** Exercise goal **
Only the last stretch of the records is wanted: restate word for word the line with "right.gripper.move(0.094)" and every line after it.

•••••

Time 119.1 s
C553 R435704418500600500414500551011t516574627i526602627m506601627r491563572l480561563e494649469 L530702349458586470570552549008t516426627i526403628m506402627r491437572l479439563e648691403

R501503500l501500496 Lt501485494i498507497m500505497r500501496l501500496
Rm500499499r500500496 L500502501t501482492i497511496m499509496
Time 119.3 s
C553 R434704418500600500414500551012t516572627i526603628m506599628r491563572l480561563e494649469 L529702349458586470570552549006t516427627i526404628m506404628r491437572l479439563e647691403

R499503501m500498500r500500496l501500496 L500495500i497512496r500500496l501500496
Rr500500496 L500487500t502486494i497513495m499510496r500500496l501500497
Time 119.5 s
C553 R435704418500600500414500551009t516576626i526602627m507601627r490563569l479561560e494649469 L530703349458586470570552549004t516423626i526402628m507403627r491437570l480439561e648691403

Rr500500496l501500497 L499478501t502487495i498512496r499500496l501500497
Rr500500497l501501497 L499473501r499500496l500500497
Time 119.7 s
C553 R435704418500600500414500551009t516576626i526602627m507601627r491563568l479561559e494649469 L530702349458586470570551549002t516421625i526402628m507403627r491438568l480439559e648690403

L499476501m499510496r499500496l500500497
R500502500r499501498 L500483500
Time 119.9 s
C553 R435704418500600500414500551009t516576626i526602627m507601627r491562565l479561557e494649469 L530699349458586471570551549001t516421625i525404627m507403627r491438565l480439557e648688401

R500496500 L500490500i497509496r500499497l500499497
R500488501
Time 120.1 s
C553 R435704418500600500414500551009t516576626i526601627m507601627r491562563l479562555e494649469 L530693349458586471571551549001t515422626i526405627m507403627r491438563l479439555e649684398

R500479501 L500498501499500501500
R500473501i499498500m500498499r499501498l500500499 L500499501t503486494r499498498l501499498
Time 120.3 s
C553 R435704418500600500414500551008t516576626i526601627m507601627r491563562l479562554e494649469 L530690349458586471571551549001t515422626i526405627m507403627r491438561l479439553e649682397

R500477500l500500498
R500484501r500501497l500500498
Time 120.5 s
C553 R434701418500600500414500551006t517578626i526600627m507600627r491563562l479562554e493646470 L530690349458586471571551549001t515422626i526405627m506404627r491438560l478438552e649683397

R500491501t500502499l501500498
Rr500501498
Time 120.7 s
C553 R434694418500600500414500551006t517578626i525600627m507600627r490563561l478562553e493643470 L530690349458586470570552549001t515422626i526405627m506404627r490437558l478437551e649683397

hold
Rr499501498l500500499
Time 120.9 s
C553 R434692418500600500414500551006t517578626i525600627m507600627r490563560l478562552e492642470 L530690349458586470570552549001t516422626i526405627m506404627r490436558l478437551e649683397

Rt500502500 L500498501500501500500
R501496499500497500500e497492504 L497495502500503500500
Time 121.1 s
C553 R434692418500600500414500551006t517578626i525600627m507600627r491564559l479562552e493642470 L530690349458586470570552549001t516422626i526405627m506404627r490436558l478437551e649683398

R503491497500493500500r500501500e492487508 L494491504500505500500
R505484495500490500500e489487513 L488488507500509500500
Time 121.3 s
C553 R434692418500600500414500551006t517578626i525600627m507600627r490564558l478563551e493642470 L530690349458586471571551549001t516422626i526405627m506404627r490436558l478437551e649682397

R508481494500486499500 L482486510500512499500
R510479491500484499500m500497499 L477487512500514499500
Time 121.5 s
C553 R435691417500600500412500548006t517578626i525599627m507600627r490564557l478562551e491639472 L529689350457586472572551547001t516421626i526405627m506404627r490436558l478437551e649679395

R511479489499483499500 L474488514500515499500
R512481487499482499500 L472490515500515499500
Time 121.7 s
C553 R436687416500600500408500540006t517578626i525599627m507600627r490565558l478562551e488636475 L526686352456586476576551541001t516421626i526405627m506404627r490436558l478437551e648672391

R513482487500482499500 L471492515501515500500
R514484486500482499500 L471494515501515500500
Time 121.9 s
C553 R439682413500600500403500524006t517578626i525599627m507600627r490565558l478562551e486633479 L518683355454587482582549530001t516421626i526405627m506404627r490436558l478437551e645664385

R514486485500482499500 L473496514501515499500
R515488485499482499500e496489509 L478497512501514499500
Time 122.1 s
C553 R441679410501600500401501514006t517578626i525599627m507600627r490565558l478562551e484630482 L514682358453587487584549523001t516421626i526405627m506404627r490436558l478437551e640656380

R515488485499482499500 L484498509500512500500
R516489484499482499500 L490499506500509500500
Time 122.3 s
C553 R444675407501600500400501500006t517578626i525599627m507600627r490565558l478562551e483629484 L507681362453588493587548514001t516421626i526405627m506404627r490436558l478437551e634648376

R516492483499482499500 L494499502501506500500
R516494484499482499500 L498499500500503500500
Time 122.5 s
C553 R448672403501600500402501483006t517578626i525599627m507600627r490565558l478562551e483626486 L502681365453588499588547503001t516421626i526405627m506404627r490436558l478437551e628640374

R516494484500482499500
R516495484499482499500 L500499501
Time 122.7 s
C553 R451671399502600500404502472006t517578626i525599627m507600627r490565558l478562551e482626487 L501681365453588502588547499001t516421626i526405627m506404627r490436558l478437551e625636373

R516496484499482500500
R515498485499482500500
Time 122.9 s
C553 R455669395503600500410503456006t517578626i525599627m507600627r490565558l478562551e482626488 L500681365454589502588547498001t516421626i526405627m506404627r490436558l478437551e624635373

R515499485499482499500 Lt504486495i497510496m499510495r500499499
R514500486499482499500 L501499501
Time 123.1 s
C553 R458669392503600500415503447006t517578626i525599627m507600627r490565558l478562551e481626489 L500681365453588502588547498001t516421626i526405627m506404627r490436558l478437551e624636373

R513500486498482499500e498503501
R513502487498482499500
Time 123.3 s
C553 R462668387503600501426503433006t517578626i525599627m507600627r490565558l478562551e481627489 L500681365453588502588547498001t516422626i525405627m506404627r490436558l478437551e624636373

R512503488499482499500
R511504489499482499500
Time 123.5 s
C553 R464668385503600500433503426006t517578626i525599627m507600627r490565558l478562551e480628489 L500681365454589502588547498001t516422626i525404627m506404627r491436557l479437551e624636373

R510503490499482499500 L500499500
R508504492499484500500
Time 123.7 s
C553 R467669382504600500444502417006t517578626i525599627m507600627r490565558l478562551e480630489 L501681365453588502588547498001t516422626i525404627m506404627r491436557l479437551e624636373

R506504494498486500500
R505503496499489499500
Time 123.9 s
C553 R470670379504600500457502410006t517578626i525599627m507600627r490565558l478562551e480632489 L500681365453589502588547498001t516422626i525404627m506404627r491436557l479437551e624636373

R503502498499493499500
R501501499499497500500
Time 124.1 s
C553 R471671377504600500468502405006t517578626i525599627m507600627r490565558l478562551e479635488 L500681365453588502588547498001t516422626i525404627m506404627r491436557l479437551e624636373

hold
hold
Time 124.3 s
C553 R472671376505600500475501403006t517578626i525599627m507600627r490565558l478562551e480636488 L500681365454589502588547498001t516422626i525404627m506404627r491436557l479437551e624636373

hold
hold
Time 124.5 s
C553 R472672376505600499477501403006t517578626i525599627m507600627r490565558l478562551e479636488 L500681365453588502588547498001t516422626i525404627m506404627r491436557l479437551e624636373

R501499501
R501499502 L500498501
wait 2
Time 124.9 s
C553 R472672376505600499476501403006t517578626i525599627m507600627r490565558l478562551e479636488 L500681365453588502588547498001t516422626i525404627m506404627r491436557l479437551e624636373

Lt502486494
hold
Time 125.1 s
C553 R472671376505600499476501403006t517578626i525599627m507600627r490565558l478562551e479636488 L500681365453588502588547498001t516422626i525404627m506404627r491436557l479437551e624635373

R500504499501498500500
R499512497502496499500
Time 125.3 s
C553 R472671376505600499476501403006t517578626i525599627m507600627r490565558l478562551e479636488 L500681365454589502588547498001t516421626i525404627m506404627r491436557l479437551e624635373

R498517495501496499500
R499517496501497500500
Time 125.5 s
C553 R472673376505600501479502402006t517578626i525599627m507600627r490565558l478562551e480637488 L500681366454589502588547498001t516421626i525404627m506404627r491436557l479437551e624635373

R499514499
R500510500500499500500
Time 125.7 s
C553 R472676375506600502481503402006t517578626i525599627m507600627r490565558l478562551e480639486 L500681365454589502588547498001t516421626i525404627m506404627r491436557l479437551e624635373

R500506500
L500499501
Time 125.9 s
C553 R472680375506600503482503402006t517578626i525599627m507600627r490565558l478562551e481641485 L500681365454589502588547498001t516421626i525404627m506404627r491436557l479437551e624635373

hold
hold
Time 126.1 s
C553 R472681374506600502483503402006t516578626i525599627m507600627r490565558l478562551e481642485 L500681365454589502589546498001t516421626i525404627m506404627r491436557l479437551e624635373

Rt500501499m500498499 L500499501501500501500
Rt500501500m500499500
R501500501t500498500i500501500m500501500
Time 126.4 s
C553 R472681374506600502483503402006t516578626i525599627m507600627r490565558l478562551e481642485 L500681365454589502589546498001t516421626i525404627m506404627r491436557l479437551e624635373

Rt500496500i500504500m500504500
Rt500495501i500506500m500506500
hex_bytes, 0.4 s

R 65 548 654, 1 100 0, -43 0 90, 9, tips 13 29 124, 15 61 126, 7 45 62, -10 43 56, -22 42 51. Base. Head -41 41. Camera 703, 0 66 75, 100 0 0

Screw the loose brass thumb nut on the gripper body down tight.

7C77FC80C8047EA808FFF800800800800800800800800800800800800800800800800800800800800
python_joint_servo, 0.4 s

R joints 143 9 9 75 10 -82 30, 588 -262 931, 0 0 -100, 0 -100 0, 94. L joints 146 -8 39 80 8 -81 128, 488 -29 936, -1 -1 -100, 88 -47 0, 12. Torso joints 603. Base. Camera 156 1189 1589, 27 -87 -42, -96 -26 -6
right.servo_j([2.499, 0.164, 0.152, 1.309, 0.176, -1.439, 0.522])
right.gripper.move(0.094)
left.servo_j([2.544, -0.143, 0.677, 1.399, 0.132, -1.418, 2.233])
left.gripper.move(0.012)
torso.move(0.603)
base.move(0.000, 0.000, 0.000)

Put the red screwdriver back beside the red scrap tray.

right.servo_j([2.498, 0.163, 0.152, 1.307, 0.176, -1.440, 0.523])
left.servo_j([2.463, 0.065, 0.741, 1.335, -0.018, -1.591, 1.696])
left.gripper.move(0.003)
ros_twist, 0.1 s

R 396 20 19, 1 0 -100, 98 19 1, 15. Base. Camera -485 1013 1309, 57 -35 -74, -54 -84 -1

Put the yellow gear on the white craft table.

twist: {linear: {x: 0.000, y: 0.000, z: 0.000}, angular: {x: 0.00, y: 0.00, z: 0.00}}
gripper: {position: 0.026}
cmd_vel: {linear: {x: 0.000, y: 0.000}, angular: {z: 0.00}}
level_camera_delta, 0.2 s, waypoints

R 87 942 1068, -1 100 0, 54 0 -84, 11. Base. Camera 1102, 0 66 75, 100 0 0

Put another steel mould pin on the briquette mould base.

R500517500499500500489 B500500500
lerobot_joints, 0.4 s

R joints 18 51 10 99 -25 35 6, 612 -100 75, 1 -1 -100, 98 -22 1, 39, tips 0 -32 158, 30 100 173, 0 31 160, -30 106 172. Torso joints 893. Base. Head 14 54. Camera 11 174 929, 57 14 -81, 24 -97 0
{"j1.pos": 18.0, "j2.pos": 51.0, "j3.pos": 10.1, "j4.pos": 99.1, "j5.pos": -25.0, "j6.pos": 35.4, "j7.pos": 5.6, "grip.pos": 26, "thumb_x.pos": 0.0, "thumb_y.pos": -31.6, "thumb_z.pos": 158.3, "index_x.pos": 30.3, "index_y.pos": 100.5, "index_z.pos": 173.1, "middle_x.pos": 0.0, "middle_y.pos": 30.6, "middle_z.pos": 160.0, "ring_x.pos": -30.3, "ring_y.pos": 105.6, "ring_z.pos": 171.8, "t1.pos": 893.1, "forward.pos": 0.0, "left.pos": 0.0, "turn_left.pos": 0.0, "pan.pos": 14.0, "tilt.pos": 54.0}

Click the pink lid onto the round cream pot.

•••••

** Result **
right.gripper.move(0.094)
left.servo_j([2.544, -0.143, 0.677, 1.399, 0.132, -1.418, 2.233])
left.gripper.move(0.012)
torso.move(0.603)
base.move(0.000, 0.000, 0.000)

Put the red screwdriver back beside the red scrap tray.

right.servo_j([2.498, 0.163, 0.152, 1.307, 0.176, -1.440, 0.523])
left.servo_j([2.463, 0.065, 0.741, 1.335, -0.018, -1.591, 1.696])
left.gripper.move(0.003)
ros_twist, 0.1 s

R 396 20 19, 1 0 -100, 98 19 1, 15. Base. Camera -485 1013 1309, 57 -35 -74, -54 -84 -1

Put the yellow gear on the white craft table.

twist: {linear: {x: 0.000, y: 0.000, z: 0.000}, angular: {x: 0.00, y: 0.00, z: 0.00}}
gripper: {position: 0.026}
cmd_vel: {linear: {x: 0.000, y: 0.000}, angular: {z: 0.00}}
level_camera_delta, 0.2 s, waypoints

R 87 942 1068, -1 100 0, 54 0 -84, 11. Base. Camera 1102, 0 66 75, 100 0 0

Put another steel mould pin on the briquette mould base.

R500517500499500500489 B500500500
lerobot_joints, 0.4 s

R joints 18 51 10 99 -25 35 6, 612 -100 75, 1 -1 -100, 98 -22 1, 39, tips 0 -32 158, 30 100 173, 0 31 160, -30 106 172. Torso joints 893. Base. Head 14 54. Camera 11 174 929, 57 14 -81, 24 -97 0
{"j1.pos": 18.0, "j2.pos": 51.0, "j3.pos": 10.1, "j4.pos": 99.1, "j5.pos": -25.0, "j6.pos": 35.4, "j7.pos": 5.6, "grip.pos": 26, "thumb_x.pos": 0.0, "thumb_y.pos": -31.6, "thumb_z.pos": 158.3, "index_x.pos": 30.3, "index_y.pos": 100.5, "index_z.pos": 173.1, "middle_x.pos": 0.0, "middle_y.pos": 30.6, "middle_z.pos": 160.0, "ring_x.pos": -30.3, "ring_y.pos": 105.6, "ring_z.pos": 171.8, "t1.pos": 893.1, "forward.pos": 0.0, "left.pos": 0.0, "turn_left.pos": 0.0, "pan.pos": 14.0, "tilt.pos": 54.0}

Click the pink lid onto the round cream pot.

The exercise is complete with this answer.